Sollami Delekta Szymon, Adolfsson Karin H, Benyahia Erdal Nejla, Hakkarainen Minna, Östling Mikael, Li Jiantong
KTH Royal Institute of Technology, School of Electrical Engineering and Computer Science, Division of Electronics, Electrum 229, SE-164 40 Kista, Sweden.
Nanoscale. 2019 May 30;11(21):10172-10177. doi: 10.1039/c9nr01427f.

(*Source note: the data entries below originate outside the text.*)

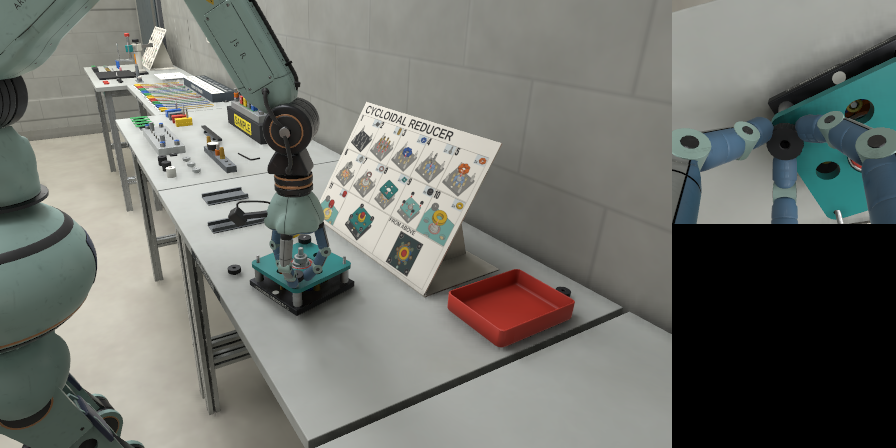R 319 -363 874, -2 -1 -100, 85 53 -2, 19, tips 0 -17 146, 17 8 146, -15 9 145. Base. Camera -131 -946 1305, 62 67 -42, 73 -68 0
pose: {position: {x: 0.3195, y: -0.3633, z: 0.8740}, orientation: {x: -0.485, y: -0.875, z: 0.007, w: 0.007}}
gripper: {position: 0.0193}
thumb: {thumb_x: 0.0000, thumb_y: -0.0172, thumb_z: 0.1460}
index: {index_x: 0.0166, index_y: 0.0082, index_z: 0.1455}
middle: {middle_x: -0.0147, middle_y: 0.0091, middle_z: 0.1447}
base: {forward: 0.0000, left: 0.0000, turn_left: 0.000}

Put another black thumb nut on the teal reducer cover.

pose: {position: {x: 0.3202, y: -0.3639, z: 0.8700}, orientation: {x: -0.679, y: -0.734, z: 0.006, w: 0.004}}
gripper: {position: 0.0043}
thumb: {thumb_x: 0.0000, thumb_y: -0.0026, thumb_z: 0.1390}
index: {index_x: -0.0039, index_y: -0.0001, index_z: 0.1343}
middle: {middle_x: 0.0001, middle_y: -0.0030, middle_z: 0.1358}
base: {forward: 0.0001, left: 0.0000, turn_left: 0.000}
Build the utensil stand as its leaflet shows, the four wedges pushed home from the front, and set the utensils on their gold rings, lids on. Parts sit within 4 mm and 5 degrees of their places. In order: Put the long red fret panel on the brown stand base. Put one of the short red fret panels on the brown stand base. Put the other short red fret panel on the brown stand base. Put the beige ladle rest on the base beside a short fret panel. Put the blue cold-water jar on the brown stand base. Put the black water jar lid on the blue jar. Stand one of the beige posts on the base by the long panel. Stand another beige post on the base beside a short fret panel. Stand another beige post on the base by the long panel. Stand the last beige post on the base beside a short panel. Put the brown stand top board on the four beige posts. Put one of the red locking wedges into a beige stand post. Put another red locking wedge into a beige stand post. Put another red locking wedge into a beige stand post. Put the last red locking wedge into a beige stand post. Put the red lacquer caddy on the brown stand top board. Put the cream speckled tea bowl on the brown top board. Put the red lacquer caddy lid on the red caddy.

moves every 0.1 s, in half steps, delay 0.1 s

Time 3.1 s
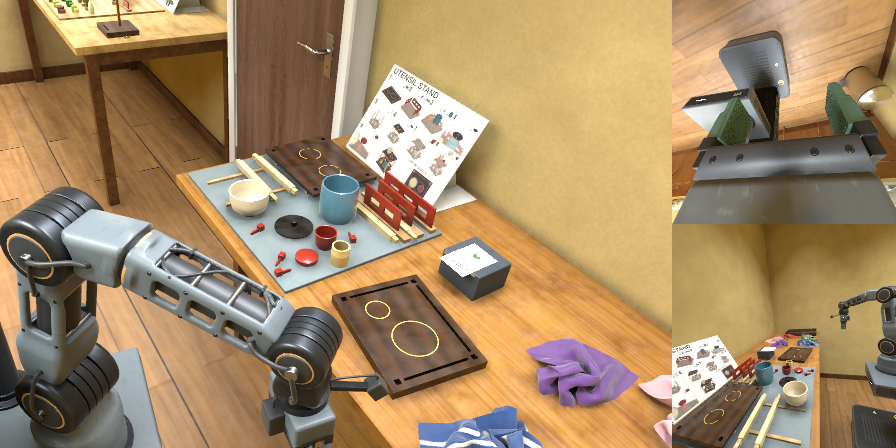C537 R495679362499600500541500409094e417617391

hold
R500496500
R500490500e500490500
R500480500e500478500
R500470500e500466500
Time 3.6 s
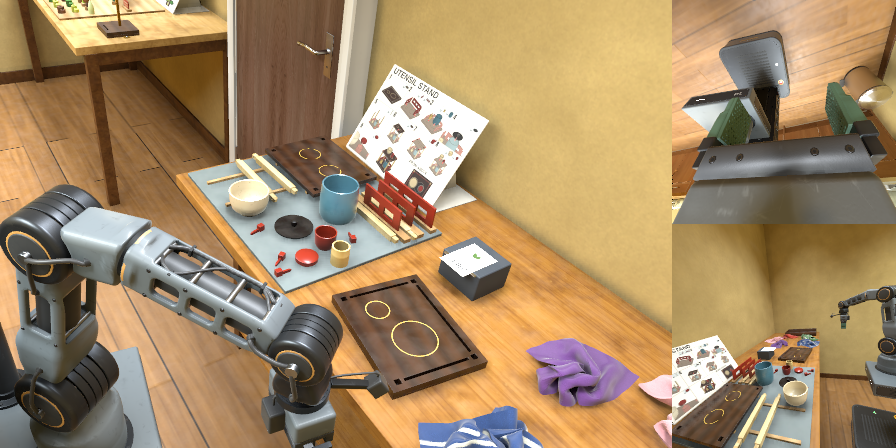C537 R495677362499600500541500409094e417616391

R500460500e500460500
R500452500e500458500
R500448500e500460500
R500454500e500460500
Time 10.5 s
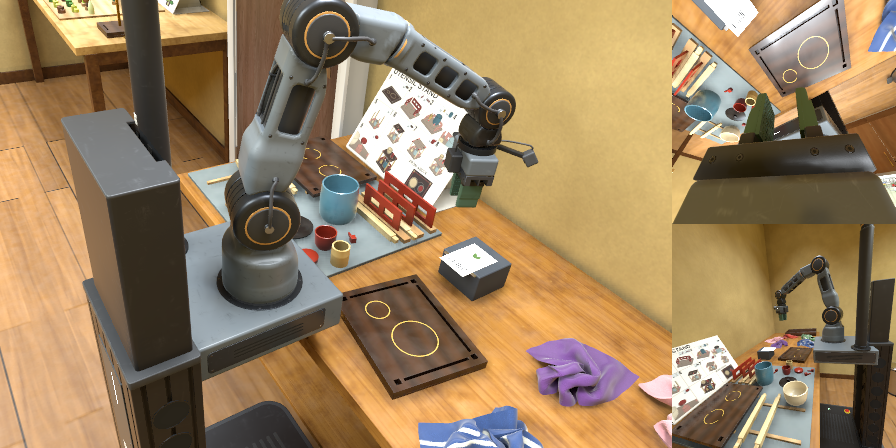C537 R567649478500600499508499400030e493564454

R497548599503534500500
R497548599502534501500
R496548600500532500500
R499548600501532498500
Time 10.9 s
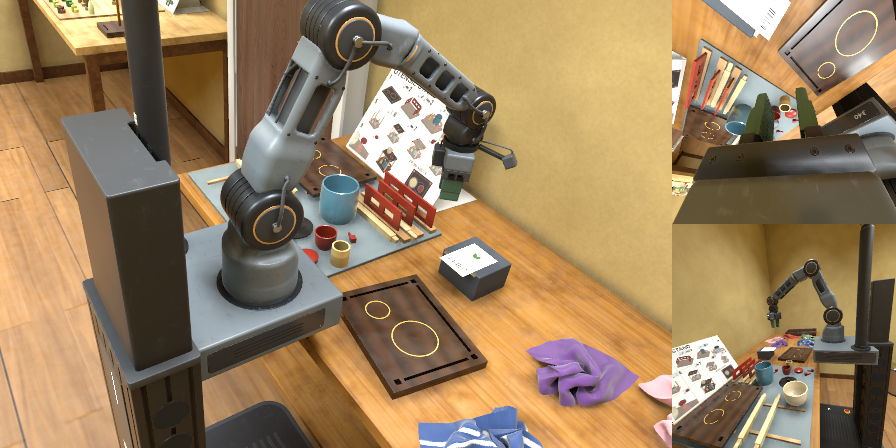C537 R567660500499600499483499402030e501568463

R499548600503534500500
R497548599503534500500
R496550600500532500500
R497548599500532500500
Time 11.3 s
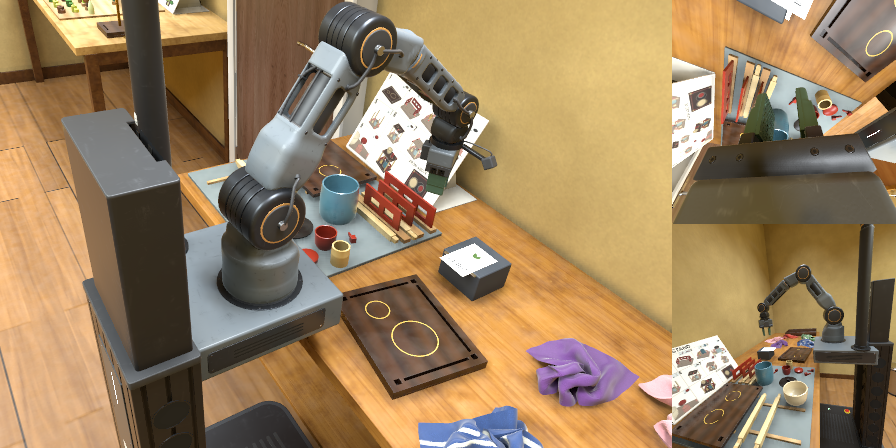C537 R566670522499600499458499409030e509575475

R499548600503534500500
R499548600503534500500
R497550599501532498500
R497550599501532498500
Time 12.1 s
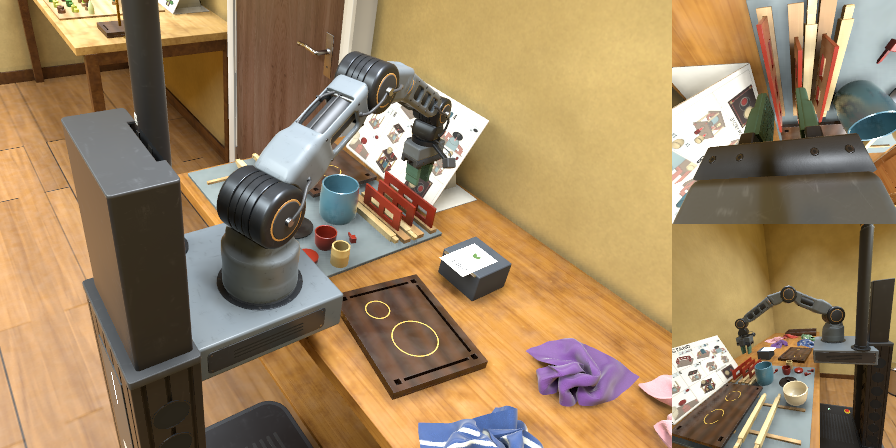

The advance of miniaturized and low-power electronics has a striking impact on the development of energy storage devices with constantly tougher constraints in terms of form factor and performance. Microsupercapacitors (MSCs) are considered a potential solution to this problem, thanks to their compact device structure. Great efforts have been made to maximize their performance with new materials like graphene and to minimize their production cost with scalable fabrication processes. In this regard, we developed a full inkjet printing process for the production of all-graphene microsupercapacitors with electrodes based on electrochemically exfoliated graphene and an ultrathin solid-state electrolyte based on nano-graphene oxide. The devices exploit the high ionic conductivity of nano-graphene oxide coupled with the high electrical conductivity of graphene films, yielding areal capacitances of up to 313 μF cm-2 at 5 mV s-1 and high power densities of up to ∼4 mW cm-3 with an overall device thickness of only ∼1 μm.
小型化和低功耗电子产品的发展对储能设备的发展产生了显著影响,在外形尺寸和性能方面的限制也越来越严格。微型超级电容器(MSCs)因其紧凑的器件结构被认为是解决这一问题的潜在方案。人们已经做出了巨大努力,通过使用石墨烯等新材料来最大化其性能,并通过可扩展的制造工艺来最小化其生产成本。在这方面,我们开发了一种全喷墨印刷工艺,用于生产全石墨烯微型超级电容器,其电极基于电化学剥离的石墨烯,超薄固态电解质基于纳米氧化石墨烯。这些器件利用了纳米氧化石墨烯的高离子电导率以及石墨烯薄膜的高电导率,在5 mV s-1 时面积电容高达313 μF cm-2 ,功率密度高达约4 mW cm-3 ,而整个器件厚度仅约1 μm。